自己を見つめる貴重な時間

 「図画工作美術教育の大切さを訴える」というブログを開設し、2005年10月下旬から11月までの短期間でしたが、美術教育に関する多数のご意見を集約しました。
 その成果を冊子としてまとめ、中央教育審議会や文部科学省など関係機関・関係者に届けました。
 私は、その中で以下の文章を書きました。

図画工作美術教育の大切さを訴えるLinkIcon

 公立中学校の美術教師をしてますので、その立場からの発言です。
 今、中学校3年生の授業で「命の形」という抽象彫刻で小さな石を彫っているのですが、彼らなりに一生懸命石を彫っている姿を見ると尊い姿だなと思います。かわいいです。生意気な口をききますが。
授業の中で1週間に1時間子どもが命のことを、ふと考えながら、美しい形を自らの手でつくり出そうとしています。
 一般の方々には美術というと、上手に描いたり、つくったりするための時間と思われがちですが、全国でこのような授業は多数されています。
 とりわけ3年生で自画像に取り組むことが多いのですが、描く事を通して自己を見つめることになるわけです。
 思春期の難しい時期にこのような授業は他の教科ではありません、あるとしたら国語でしょうが、受験の方がどうしても優先されてしまいます。やはり中学生が自分について考える、自己との対話をする、この時間は外せません。
 選択教科にしてしまえば、これは一部の生徒の体験でしかなくなります。生徒全員が取り組んでこそと思っています。美術は単に「癒し」とか「趣味」の世界ではありません。自己を見つめる貴重な時間でもあります。たとえ、それが大人から見て稚拙と思われる表現であっても、誠実に取り組む姿の中に大きな価値があります。この時間を無くしてから、あとで大事だったと気がついても遅いと思うのです。
 例えば子どもが自画像を描いていてこんな言葉を残しています。「描いているとき、どんどん自分に素直になってく感じがした。なんでかは、未だにわかんないけど。」「他の人の作品を見ると、その人の気持ちも伝わって来た。」
 自分も他者も大事にする心は表現と鑑賞の活動の中によって養われていきます。それはテストの点数などでは示すことはできません。
 ここに述べた事は美術教育の果たすべき役割のほんの一端にすぎませんが。

(山崎正明・48歳・中学校美術教師・北海道 北広島市)



自画像制作で「過ち」払拭。

 下の文章は「読売新聞」に掲載させていただいたコラムから転載したものです。限られた字数ですから、「自分という人間の存在証明」という題材名は使っていません。

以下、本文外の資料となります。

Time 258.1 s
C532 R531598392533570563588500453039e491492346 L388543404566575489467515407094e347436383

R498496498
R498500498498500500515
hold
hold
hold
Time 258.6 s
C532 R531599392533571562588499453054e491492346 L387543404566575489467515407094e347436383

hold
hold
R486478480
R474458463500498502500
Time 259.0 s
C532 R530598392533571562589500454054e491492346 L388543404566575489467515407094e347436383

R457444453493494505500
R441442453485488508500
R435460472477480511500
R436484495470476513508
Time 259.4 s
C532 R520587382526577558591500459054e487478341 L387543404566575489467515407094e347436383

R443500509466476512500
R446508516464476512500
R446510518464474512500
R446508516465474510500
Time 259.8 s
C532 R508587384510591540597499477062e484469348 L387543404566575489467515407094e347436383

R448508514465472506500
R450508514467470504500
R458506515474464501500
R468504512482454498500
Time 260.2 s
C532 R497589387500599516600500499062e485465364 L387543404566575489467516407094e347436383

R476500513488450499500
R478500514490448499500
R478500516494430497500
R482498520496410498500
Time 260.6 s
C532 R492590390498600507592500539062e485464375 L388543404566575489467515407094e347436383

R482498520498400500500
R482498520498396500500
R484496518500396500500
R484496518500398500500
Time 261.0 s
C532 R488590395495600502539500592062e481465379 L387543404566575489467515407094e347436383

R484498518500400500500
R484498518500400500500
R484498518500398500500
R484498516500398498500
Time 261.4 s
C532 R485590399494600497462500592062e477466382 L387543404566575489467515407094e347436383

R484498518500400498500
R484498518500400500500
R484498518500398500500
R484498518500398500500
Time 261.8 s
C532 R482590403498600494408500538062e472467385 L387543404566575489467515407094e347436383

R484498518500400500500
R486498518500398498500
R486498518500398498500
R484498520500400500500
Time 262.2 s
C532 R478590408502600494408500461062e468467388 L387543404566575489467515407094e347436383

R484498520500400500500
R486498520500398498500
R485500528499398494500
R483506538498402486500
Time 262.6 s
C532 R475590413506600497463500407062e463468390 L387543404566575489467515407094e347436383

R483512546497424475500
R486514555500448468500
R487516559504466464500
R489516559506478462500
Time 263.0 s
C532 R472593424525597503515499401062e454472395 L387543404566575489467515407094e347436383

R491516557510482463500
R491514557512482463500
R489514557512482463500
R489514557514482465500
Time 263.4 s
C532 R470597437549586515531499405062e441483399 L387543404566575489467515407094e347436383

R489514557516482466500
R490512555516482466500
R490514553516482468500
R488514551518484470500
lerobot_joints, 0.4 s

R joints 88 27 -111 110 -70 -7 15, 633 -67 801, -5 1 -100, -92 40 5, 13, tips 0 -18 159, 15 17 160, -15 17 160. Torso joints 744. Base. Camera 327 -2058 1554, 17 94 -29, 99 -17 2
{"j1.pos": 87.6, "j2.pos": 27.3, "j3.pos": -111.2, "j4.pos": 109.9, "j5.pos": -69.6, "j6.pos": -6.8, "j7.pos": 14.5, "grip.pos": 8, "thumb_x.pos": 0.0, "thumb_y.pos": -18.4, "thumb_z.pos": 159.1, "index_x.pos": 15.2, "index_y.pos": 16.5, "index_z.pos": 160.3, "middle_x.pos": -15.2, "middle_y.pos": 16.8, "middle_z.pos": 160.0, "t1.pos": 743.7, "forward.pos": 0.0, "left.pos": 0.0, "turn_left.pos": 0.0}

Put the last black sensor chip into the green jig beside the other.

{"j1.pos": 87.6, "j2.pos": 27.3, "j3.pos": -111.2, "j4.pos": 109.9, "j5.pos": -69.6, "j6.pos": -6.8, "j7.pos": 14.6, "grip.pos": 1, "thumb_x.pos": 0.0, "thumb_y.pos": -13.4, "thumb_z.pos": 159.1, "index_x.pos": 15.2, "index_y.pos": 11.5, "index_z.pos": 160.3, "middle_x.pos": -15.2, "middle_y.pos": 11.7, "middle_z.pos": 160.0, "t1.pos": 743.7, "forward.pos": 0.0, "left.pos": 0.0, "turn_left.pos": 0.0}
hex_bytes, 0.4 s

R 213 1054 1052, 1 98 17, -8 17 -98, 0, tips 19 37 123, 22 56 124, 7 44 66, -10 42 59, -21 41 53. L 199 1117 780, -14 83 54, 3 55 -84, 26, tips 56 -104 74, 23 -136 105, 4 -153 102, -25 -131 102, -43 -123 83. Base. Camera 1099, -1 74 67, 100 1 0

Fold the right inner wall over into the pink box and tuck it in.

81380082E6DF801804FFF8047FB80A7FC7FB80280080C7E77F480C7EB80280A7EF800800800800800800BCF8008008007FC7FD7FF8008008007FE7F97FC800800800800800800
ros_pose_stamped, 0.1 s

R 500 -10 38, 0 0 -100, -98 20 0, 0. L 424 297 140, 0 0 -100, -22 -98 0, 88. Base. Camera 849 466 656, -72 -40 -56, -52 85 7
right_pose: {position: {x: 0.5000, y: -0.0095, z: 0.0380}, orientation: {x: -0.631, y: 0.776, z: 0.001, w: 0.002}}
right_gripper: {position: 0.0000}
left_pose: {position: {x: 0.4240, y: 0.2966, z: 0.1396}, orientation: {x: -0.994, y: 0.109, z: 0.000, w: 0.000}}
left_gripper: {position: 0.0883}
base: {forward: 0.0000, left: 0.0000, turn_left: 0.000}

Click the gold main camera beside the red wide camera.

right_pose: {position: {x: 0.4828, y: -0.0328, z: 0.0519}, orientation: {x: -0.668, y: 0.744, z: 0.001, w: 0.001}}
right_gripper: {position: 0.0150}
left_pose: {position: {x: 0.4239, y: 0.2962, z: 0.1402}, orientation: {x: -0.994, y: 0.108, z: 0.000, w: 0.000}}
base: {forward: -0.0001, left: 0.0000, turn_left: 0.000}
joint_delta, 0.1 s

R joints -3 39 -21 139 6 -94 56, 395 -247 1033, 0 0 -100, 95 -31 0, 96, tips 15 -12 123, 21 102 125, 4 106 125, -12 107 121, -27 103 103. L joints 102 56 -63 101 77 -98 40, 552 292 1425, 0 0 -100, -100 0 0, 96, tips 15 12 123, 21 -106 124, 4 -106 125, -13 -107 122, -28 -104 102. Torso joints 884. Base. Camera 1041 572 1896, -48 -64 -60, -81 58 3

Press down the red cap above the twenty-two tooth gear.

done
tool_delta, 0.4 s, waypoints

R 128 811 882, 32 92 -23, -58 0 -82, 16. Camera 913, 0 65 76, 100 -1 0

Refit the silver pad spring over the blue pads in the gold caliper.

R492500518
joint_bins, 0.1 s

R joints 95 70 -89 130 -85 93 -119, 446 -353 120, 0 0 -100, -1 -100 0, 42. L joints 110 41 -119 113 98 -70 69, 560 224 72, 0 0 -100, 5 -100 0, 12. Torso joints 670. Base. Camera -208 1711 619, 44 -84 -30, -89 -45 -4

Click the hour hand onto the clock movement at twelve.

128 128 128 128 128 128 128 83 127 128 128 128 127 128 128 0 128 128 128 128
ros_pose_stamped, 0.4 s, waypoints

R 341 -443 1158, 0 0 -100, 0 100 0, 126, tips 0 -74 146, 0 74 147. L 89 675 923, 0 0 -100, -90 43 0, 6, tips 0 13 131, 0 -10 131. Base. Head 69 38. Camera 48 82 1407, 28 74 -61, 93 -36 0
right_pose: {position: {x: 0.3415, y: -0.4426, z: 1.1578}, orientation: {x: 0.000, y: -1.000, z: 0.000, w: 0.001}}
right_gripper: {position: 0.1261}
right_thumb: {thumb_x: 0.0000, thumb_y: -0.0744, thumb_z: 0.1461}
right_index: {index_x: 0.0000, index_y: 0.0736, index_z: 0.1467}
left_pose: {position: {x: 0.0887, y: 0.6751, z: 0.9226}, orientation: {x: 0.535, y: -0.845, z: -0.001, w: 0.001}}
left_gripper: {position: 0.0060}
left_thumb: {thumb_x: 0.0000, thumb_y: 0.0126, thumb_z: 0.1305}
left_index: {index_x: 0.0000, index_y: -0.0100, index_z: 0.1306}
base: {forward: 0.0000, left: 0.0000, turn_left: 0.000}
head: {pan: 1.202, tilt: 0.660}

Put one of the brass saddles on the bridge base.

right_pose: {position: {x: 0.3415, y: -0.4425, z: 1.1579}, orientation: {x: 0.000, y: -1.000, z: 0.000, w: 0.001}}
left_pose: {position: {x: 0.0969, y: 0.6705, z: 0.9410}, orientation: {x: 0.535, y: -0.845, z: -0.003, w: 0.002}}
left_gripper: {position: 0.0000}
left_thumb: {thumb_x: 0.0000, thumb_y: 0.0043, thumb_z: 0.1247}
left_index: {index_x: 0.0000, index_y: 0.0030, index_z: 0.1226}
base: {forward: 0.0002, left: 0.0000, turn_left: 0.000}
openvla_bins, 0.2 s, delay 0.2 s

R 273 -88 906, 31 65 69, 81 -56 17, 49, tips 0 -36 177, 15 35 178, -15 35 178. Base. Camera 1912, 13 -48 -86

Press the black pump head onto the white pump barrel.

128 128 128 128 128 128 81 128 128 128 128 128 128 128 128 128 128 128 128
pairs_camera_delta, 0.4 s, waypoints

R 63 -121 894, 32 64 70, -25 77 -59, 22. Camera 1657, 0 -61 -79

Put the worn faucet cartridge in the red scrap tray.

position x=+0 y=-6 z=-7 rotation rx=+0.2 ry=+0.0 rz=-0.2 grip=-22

 3年の最後の美術の授業は毎年、卒業制作として「自画像」を描いている。これは単に表面上を描くのではなく、自分を見つめ、内面を描こうというのが狙いだ。
 その授業でB男のことが強く印象に残っている。野球部で活躍していた彼は、美術の授業はどちらかというと消極的で、絵画表現でも苦手意識を持っていた。
 しかし、この最後の授業では、いち早く主題が決まったようで、珍しく私に質問してきた。ところがその内容は「自画像の背景にたばこのパッケージを描いてもいいですか?」というものだった。意図を聞くと、こう答えた。「ほら、2年生の時、事件起こしちゃったでしょ」
 それは、野球部の仲間との喫煙行為を指していた。当時のB男は一度道から外れかかったが、顧問教師の熱い思いに触れたこともあり、その後また野球に打ち込むようになった。
 B男は美術の授業中、自分の顔を鏡で見ながら、何度も何度も手を加えていた。描いた絵を離れて見ては、また描き直す。そんな感じだった。そしてできあがった作品。背景には薄汚れたユニホームとたばこが描かれていた。その暗い背景と対照的に、自画像の表情は笑顔で、しっかりとこちらを向いている。とても明るい色で、見ている私が元気をもらえるような絵となった。
 彼自身「最高の作品ができました!」と言い切った。絵を描くことを通して、B男は心の中にあった引っかかりを払拭(ふっしょく)し、これからの希望や夢を絵のなかの表情に込めたのだ。
 中学校の授業の中で、自己をじっくり見つめる機会は意外と少ない。自分自身をしっかり見つめる機会をつくることの大切さを改めて、B男から教えてもらった。「美術を通した人間教育」と言われるが、まさにその通りだと感じた。